I’ll keep an eye out for this and/or other plugins that can do more, but as for this one at this time, I’m gonna take a pass.

Thanks for your comments.

Sounds good. If you find a PHP scanner that works — let us all know.

We released a new version of the PHP Compatibility Checker on Tuesday, version 1.4.4. For those of your experiencing the infinite spinner issue, could you please try with this latest version and let me know if you encounter the same problem. I’d love to get to the bottom of the problem.

Generally, when we’ve seen that before, it would indicate there was a fatal error during the scan. Often this is caused another plugin’s autoloader. If the problem persists, having a list of installed and activated plugins would help to reproduce the issue and determine what is happening.
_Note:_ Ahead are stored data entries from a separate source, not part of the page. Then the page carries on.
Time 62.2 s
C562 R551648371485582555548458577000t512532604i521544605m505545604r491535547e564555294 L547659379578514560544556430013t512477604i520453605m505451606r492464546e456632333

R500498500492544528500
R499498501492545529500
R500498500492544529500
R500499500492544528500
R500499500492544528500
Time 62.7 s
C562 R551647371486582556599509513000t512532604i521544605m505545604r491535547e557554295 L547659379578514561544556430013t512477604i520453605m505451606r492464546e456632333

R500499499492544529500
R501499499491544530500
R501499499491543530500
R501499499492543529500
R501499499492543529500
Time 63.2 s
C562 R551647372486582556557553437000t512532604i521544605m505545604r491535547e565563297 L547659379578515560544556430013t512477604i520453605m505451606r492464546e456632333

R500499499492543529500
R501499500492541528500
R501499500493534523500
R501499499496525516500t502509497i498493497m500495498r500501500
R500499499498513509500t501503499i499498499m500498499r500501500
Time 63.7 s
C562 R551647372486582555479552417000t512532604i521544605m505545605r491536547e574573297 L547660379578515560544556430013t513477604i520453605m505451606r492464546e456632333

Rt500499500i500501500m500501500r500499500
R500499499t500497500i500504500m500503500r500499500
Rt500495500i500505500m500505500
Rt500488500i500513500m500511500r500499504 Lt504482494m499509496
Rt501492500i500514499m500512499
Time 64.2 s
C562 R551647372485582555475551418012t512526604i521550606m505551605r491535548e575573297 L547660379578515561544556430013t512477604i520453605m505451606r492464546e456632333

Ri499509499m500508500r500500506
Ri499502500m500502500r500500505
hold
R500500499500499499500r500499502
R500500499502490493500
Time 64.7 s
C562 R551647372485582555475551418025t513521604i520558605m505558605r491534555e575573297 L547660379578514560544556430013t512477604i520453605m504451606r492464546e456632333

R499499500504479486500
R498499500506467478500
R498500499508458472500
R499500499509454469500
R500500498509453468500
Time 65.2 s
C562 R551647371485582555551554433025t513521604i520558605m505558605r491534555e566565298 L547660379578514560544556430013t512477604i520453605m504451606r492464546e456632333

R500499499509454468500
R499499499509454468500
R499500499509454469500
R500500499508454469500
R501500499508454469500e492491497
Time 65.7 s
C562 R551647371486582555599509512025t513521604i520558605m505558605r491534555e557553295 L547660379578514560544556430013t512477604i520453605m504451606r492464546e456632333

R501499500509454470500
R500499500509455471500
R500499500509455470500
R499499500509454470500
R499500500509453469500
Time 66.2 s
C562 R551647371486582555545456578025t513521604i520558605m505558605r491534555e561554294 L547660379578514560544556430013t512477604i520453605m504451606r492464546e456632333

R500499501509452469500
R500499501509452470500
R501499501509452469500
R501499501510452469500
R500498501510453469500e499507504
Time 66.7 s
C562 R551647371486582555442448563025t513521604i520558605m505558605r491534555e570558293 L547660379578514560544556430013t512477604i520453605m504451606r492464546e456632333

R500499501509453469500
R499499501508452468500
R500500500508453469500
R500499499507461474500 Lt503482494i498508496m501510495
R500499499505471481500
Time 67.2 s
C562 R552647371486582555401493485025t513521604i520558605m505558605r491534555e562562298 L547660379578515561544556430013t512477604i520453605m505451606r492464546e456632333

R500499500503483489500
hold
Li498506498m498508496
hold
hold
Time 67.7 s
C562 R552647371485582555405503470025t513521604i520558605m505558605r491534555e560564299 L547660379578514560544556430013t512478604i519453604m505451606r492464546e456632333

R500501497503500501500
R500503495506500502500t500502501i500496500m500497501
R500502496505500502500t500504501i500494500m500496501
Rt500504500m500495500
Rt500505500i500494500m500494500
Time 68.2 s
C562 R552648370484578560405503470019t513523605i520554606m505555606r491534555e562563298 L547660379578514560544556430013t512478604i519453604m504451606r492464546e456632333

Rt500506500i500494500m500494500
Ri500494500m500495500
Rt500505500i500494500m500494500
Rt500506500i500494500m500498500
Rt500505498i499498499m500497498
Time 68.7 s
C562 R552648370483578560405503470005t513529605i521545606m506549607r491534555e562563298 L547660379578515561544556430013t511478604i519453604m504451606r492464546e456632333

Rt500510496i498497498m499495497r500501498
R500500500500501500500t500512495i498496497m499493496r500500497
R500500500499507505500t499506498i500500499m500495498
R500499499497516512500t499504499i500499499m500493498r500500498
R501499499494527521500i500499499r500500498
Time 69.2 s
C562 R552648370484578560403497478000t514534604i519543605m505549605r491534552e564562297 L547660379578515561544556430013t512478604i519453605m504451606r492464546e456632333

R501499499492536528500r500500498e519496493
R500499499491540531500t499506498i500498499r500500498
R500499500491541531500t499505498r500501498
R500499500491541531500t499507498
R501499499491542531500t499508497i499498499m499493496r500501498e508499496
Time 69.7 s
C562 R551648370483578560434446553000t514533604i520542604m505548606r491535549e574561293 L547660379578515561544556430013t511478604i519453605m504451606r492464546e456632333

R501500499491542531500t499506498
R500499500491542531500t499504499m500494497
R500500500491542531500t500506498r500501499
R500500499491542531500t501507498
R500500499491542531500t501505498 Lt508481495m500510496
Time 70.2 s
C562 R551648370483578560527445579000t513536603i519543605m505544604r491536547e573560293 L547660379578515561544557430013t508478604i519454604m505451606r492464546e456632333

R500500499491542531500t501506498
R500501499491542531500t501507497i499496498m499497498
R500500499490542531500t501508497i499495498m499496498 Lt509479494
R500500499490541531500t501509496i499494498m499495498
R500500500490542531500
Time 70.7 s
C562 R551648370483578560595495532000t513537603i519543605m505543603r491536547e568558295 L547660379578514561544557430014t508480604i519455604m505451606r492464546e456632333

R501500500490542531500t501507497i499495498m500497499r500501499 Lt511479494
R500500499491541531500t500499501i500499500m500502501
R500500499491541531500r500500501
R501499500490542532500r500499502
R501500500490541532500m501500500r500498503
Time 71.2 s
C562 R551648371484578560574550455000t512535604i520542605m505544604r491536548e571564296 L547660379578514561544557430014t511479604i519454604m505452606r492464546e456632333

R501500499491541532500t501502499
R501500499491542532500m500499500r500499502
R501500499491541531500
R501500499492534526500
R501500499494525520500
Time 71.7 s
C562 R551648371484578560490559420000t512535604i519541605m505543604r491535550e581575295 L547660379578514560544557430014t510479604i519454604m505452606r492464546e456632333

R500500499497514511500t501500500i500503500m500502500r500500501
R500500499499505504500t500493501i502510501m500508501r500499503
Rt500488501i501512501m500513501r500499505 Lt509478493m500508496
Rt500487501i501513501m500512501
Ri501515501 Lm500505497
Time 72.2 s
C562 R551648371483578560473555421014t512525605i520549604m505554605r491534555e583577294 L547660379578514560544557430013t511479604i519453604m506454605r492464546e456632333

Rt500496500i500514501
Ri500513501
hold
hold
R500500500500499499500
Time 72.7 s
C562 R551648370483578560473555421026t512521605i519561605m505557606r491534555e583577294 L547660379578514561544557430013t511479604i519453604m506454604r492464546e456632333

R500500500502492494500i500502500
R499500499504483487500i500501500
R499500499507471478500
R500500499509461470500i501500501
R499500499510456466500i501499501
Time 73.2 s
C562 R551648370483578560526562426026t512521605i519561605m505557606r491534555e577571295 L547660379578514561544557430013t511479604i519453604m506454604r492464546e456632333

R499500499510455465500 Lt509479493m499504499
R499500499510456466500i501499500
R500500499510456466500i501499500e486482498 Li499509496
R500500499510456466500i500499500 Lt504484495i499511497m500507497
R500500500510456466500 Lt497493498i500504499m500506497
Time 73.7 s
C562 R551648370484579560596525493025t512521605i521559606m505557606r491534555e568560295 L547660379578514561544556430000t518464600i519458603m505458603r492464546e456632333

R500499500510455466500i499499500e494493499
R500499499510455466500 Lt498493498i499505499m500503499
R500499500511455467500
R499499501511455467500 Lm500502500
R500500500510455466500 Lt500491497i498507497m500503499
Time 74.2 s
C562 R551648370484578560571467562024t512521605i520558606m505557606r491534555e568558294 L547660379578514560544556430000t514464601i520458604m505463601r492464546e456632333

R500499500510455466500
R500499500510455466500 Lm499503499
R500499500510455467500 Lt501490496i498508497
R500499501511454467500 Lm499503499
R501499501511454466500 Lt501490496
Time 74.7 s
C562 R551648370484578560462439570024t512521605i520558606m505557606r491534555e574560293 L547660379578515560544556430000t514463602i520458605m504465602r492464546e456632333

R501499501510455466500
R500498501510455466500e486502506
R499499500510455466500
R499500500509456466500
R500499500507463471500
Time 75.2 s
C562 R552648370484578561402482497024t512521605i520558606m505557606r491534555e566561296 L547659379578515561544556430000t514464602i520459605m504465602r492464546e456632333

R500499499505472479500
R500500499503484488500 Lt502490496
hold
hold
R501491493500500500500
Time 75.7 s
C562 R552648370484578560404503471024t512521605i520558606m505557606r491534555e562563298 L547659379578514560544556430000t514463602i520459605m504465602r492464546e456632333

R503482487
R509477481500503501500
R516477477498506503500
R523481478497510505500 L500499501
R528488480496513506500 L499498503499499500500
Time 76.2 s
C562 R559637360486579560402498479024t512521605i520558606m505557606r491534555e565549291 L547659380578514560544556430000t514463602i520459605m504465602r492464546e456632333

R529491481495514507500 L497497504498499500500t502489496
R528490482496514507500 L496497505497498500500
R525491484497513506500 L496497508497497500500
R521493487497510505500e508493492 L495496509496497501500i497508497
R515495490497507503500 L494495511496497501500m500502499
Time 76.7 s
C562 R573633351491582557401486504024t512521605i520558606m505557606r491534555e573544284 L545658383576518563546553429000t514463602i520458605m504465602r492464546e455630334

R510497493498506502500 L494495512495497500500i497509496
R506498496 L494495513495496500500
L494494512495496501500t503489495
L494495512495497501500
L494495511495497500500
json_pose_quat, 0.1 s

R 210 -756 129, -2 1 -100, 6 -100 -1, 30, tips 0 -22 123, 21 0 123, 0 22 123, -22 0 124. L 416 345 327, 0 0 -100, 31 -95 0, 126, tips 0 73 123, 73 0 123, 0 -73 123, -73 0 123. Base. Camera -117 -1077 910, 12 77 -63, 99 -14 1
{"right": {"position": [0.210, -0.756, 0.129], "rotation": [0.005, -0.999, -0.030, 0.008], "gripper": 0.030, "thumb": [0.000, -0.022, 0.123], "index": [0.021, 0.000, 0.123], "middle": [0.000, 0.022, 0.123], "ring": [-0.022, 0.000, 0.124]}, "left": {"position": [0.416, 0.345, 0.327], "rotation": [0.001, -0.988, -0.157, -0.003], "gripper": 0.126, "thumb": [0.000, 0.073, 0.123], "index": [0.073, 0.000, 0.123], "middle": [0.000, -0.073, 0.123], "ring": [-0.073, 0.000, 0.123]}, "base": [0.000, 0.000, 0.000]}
I tried your updated version. When it works at all it seems to work well. It found quite a few things that should be updated in several plugins on a small site of mine with 44 plugins (35 active). It worked in every configuration I tried it in, but sometimes I had to try it several times before it would work at all. I’d hit the scan button and get a spinner for a second or two, then nothing. Other tries worked properly. Sometimes it would get stuck on Updraft Plus version 1.14.2. I’m now on WP 4.9.2 and GeneratePress 2.0.2.

On my other site with far more plugins (dev site, most plugins inactive) it never worked at all. I can’t even get a spinner, on any combo of PHP Version and either all plugins or just active ones. You’re not there yet.

Hi John,

This could be due to the browser caching old versions of Javascript. I just made an update in 1.4.5 to force cache-busting of local assets. Could we please try it one more time?

No change, I’m sorry to report. Still gets stuck on Updraft Plus (37 of 44) and still won’t run at all on my other site.

Hi, Steven.

I just updated to version 1.4.5, cleared my browser’s cache, and ran the scan again. It spins for about 5 seconds and then nothing.

Would it help if I provided a list of my plugins?